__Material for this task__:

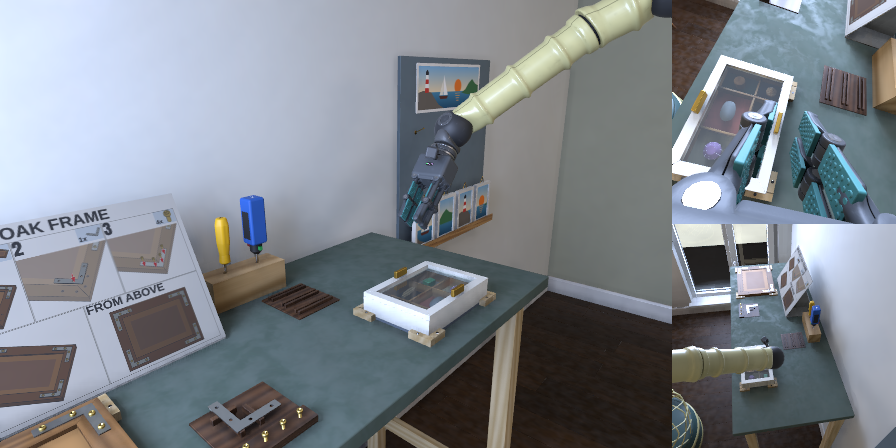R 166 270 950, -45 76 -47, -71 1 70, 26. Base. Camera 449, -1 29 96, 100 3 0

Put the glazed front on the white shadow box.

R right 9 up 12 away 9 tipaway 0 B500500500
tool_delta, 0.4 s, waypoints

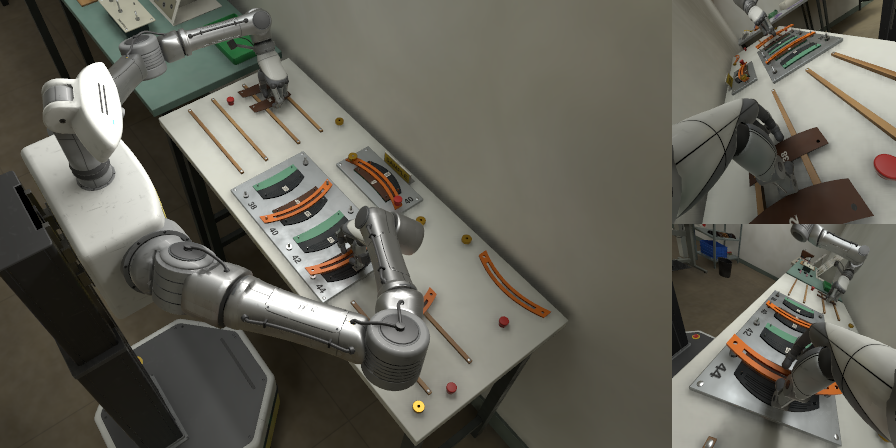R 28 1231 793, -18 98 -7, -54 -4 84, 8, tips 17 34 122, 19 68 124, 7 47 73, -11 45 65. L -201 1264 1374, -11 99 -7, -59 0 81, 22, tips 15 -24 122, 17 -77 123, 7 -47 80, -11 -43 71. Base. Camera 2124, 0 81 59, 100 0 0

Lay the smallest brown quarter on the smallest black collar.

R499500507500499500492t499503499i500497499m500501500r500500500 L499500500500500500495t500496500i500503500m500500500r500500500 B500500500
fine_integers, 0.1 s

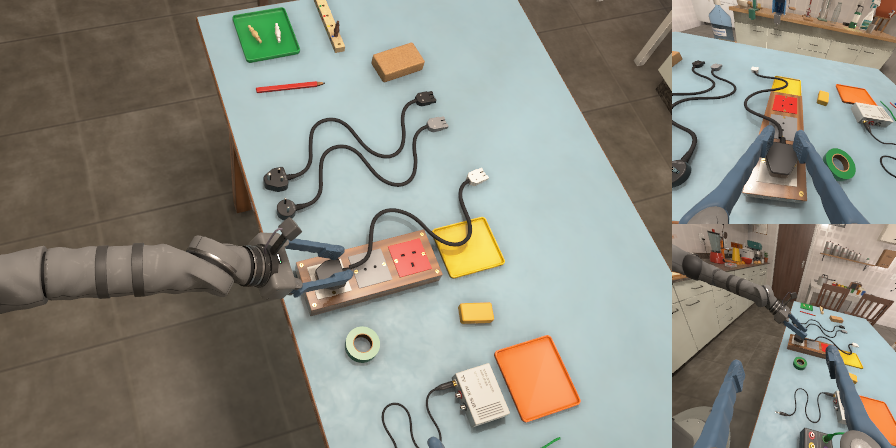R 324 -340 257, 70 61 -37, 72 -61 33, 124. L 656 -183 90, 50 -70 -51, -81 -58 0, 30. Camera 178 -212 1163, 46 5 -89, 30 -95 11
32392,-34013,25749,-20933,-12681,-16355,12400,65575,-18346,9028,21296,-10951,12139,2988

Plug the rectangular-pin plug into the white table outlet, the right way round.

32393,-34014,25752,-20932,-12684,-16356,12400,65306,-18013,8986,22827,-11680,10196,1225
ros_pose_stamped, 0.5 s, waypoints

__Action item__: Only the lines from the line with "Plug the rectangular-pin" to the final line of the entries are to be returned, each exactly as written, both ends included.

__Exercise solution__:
Plug the rectangular-pin plug into the white table outlet, the right way round.

32393,-34014,25752,-20932,-12684,-16356,12400,65306,-18013,8986,22827,-11680,10196,1225
ros_pose_stamped, 0.5 s, waypoints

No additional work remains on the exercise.